A{0.00, 0.10} =0.0908

A{0.10, 0.20} =0.0640

A{0.20, 0.30} =0.0403

A{0.30, 0.40} =0.0292

A{0.40, 0.50} =0.0231

A{0.50, 0.60} =0.0176

A{0.60, 0.70} =0.0144

A{0.70, 0.80} =0.0118

A{0.80, 0.90} =0.0083

A{0.90, 1.00} =0.0026

The total area under the curve is:

A{0.00, 1.00}

=0.0908 + 0.0640 + 0.0403 + 0.0292 + 0.0231 + 0.0176 + 0.0144 + 0.0118 + 0.0083 + 0.0026

=0.3020

This is almost identical with the exact answer (0.3016).
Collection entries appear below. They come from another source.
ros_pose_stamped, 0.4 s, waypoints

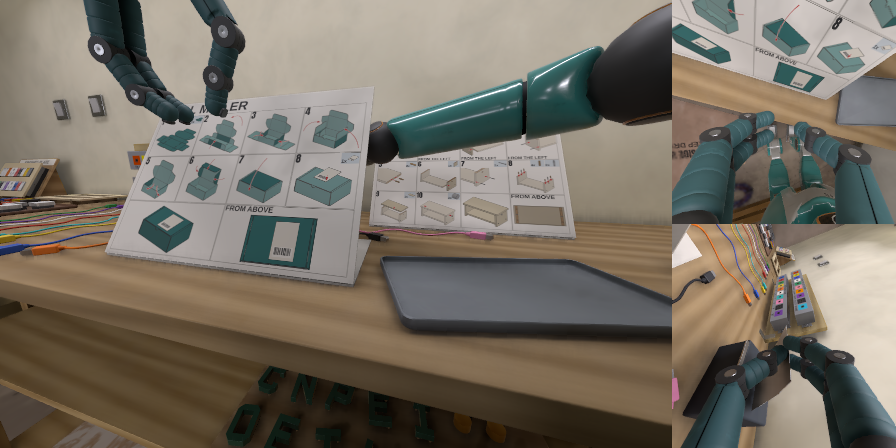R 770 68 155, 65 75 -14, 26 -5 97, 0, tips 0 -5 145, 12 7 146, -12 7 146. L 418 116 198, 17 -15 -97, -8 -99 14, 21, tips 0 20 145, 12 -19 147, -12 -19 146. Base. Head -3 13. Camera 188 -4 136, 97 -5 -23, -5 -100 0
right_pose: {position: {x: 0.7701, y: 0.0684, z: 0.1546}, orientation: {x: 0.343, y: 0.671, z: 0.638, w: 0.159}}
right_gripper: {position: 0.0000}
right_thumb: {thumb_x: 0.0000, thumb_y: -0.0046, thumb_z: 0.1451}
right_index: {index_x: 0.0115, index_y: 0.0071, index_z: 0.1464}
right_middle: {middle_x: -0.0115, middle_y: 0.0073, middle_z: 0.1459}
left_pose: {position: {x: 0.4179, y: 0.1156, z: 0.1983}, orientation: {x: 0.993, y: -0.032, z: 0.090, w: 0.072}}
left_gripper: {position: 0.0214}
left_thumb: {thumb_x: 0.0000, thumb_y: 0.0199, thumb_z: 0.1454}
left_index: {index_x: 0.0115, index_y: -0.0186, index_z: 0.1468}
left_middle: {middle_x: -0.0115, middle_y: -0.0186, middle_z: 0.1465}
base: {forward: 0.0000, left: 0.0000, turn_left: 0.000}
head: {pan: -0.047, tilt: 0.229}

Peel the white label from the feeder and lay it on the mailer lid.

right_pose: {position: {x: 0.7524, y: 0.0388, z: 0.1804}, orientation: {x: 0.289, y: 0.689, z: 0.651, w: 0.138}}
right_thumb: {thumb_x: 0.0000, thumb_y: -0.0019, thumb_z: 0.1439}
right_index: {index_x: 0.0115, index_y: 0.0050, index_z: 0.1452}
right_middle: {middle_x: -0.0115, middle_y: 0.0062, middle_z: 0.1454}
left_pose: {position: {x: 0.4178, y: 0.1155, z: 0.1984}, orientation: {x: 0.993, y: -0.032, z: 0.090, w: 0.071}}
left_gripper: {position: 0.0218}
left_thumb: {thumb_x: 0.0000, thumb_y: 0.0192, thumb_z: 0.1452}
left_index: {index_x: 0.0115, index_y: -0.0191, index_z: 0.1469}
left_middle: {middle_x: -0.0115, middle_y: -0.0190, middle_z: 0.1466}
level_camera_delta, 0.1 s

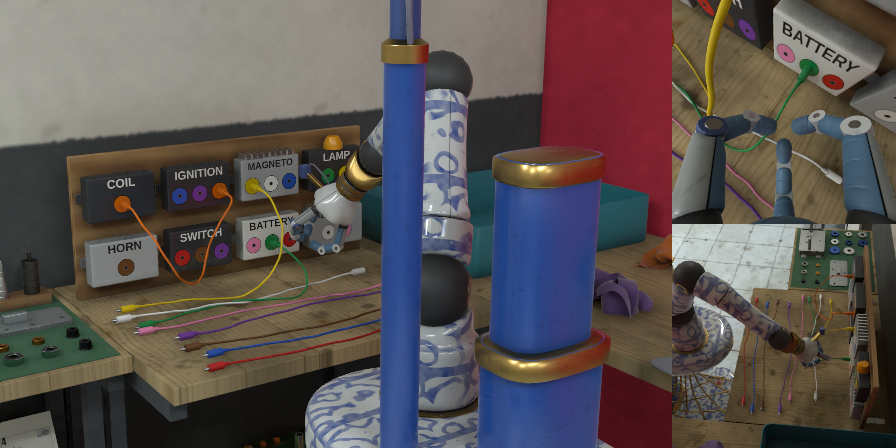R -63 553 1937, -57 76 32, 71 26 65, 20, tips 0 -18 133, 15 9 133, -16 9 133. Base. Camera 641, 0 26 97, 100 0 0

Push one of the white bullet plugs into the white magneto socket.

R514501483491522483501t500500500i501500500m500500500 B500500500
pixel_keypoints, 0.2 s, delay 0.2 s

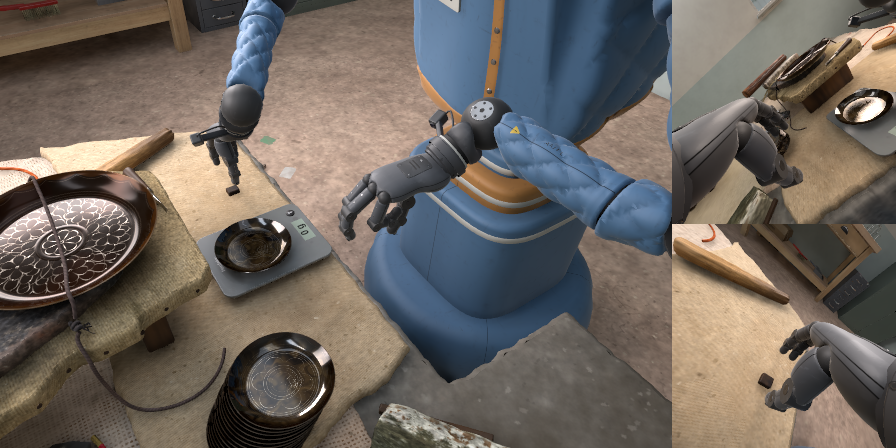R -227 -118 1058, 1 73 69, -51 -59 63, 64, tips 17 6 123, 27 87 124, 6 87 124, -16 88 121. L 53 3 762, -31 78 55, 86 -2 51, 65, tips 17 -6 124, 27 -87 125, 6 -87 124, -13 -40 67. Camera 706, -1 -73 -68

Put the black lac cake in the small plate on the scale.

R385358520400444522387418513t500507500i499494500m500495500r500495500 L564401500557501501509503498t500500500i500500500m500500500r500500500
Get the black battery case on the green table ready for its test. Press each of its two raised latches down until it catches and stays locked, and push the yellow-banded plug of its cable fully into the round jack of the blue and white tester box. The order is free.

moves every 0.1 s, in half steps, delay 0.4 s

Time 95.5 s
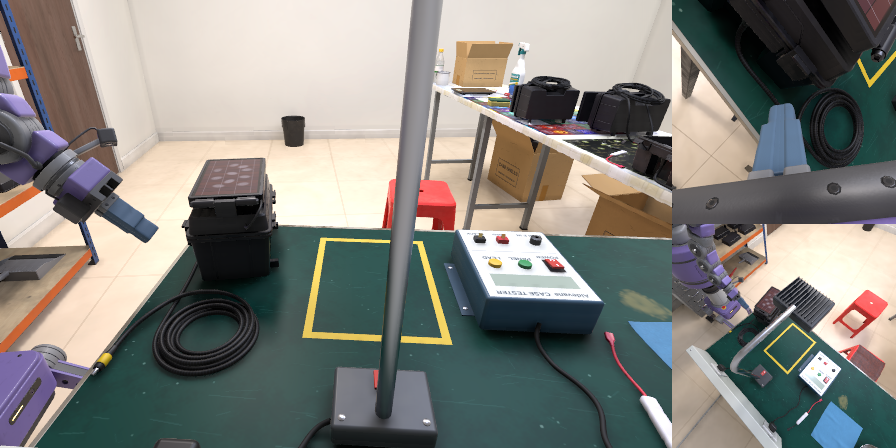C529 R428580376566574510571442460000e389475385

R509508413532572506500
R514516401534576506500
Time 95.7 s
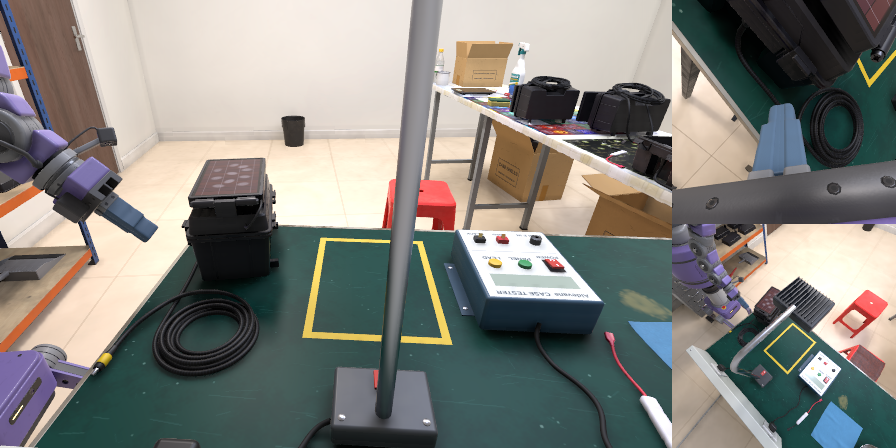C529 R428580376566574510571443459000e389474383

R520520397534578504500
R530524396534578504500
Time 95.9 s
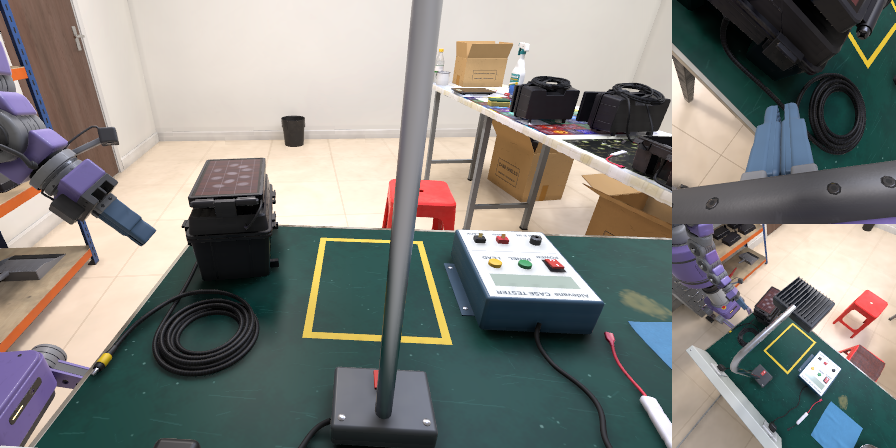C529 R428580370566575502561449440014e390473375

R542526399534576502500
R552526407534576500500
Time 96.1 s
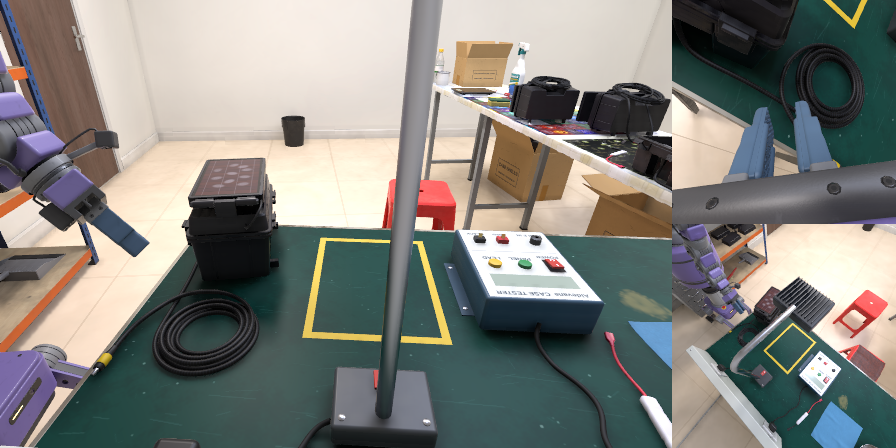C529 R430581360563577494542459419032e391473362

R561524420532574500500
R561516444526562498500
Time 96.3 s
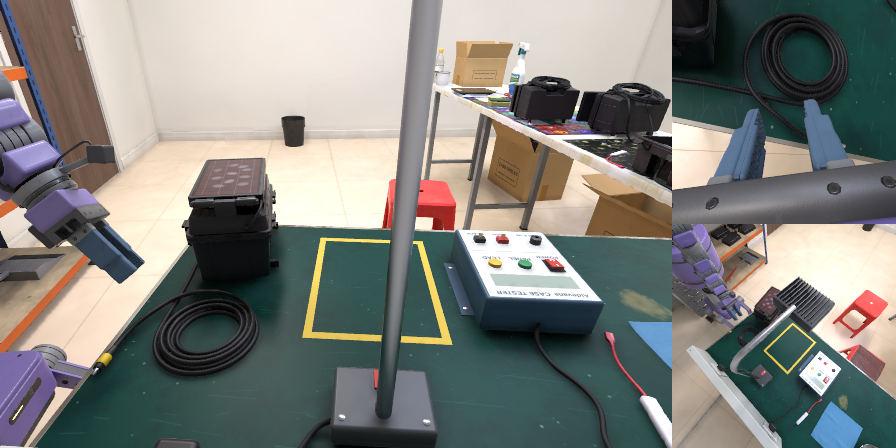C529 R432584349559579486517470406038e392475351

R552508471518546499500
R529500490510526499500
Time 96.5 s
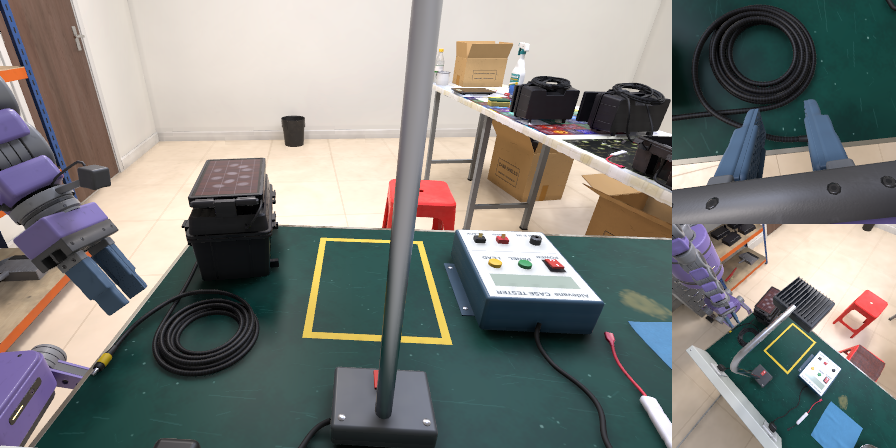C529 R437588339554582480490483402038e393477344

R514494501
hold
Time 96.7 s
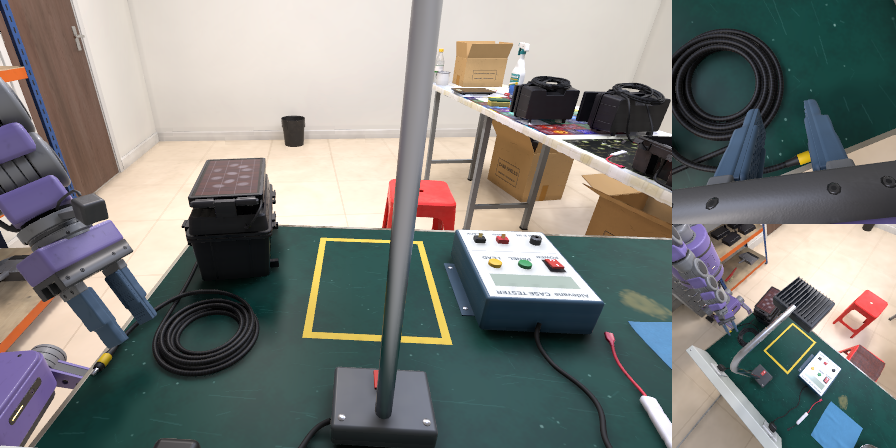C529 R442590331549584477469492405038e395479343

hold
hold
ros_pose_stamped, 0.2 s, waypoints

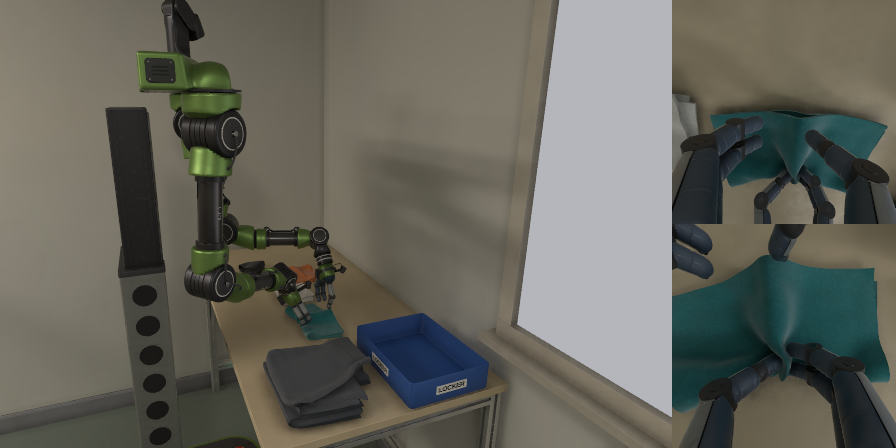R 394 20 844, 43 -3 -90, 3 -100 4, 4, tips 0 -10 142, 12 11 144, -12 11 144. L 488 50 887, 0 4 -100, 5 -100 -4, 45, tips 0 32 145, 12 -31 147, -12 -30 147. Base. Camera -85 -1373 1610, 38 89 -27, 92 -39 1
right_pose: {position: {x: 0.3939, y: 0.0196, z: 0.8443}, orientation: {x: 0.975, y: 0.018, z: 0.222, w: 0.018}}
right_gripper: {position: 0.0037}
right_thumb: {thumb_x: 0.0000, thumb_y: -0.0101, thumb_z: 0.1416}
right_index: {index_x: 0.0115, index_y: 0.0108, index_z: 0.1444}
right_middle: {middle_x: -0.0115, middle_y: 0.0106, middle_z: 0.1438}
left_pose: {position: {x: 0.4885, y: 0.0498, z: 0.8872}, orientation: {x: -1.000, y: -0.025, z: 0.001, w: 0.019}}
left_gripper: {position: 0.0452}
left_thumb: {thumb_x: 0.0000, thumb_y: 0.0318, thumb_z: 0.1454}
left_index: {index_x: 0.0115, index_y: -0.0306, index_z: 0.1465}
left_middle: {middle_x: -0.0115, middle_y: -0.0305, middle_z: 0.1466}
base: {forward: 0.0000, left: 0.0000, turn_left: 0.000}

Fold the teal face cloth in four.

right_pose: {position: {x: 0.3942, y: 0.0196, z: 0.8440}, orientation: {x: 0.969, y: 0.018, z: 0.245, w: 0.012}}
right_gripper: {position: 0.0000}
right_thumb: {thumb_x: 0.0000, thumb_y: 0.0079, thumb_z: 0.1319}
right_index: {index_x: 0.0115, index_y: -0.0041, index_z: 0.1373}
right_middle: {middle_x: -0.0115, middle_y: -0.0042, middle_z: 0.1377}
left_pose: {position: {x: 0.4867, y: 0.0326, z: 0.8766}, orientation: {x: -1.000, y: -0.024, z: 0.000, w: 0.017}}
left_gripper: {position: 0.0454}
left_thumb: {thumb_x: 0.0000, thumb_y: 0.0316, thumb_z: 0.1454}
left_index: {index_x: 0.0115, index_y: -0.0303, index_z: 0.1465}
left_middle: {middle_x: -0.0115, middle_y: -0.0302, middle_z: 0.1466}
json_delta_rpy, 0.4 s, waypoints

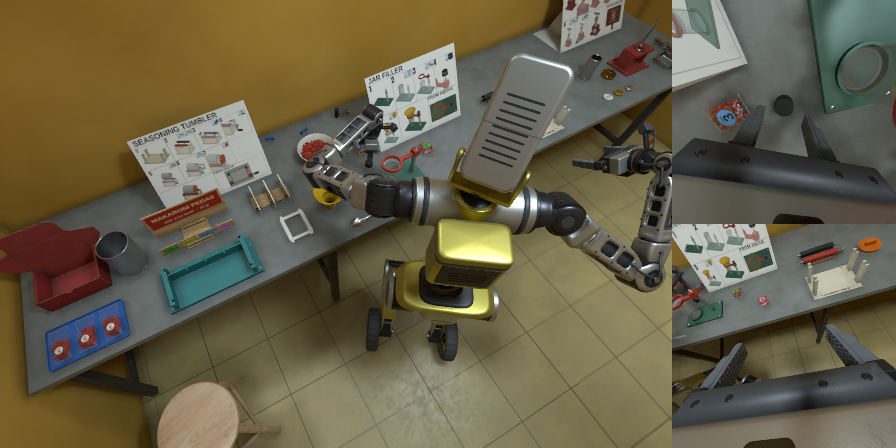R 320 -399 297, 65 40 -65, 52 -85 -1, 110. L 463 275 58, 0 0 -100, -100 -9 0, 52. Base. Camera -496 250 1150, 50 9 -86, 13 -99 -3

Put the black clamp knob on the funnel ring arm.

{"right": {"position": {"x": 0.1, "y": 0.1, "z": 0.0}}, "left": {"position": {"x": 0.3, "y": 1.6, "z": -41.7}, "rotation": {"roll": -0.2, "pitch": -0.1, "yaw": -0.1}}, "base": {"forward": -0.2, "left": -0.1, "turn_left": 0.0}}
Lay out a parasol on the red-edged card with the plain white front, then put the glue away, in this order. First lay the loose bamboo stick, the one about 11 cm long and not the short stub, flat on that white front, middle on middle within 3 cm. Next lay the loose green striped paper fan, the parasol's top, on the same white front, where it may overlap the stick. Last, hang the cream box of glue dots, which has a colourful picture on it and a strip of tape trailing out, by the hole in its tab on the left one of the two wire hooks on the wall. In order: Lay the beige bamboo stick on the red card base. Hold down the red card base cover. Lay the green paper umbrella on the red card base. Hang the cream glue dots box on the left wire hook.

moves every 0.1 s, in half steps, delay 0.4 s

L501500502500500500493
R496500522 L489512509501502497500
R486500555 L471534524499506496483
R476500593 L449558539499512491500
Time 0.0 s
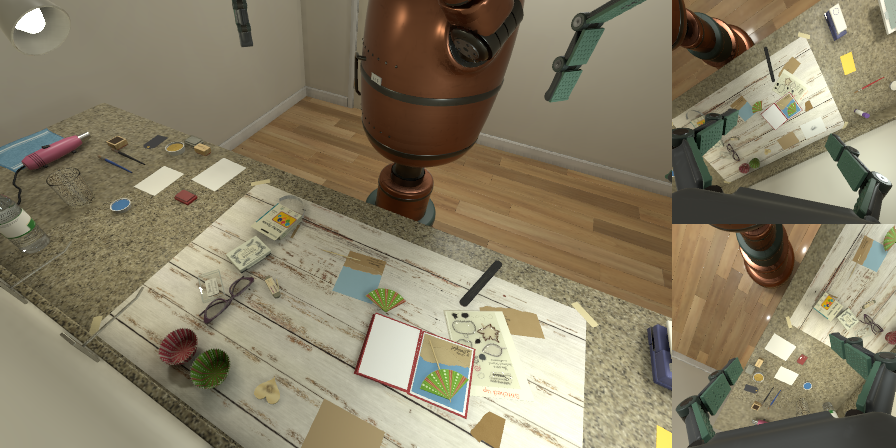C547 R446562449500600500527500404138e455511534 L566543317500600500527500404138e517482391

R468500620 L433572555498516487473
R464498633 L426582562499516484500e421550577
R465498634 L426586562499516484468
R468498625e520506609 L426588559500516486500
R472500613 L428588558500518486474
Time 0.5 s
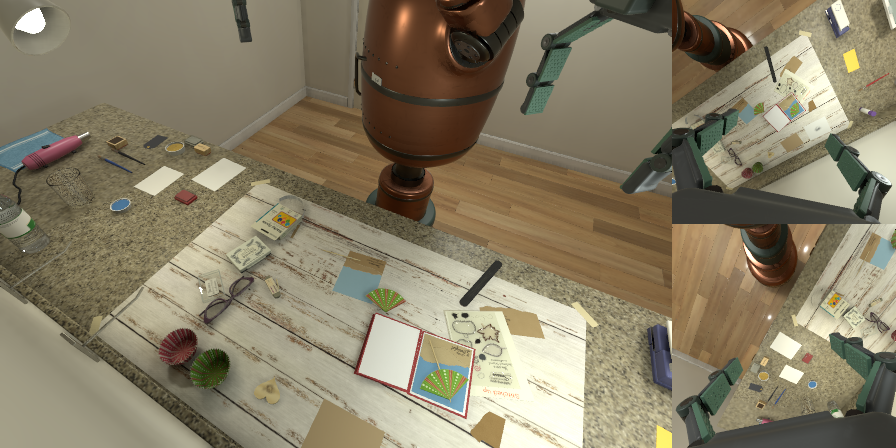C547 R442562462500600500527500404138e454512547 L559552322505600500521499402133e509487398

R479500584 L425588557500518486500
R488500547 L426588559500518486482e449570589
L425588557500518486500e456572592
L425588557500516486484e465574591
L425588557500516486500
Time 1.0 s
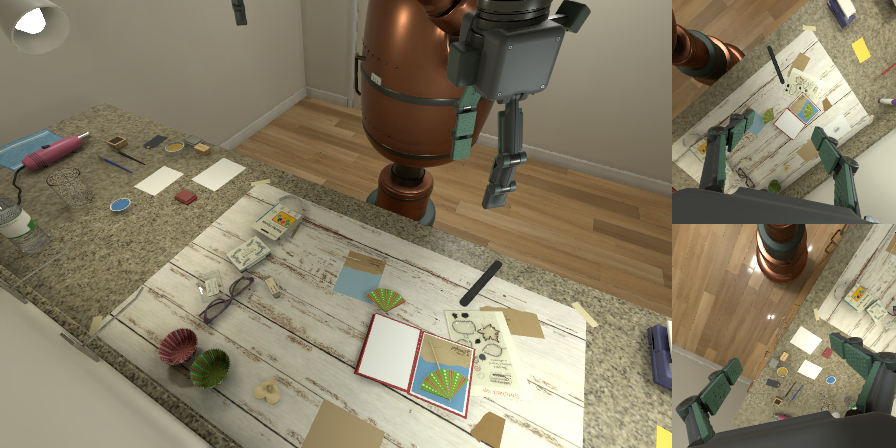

We conclude that Simpson's formula gives us more than sufficient accuracy for computing the area under a curve.

Then, finally, we'll find the area under the curve between 0 and top 19% of flops, which we have used as an example. We compute this number using the following division of the interval {0.10, 0.19} into sub-intervals:

{0, 0.10}, {0.10, 0.19}

x =0.000 y =1.000

x =0.050 y =0.900

x =0.100 y =0.845

x =0.145 y =0.640

x =0.19 y =0.500

And Simpson's formula gives us:

A{0.00, 0.10} =0.0908

A{0.10, 0.19} =0.0586

The total area between 0 and top 19% of flops is therefore:

A{0, 0.19}

=0.0908 + 0.0586

=0.149

This is the total equity that KKxx has on it's top 19% of flops against AAxx. The

*average*equity on these flops is found by simply dividing the total equity found on these flops on the length of the interval (which is 19% - 0% =0.19 - 0 =0.19):

Average equity

=0.149/0.19

=0.784

=78.4%

We now have the necessary mathematical tools to compute average equity on top x% of flops for one hand/range against another hand/range, and we will use these tools in future work.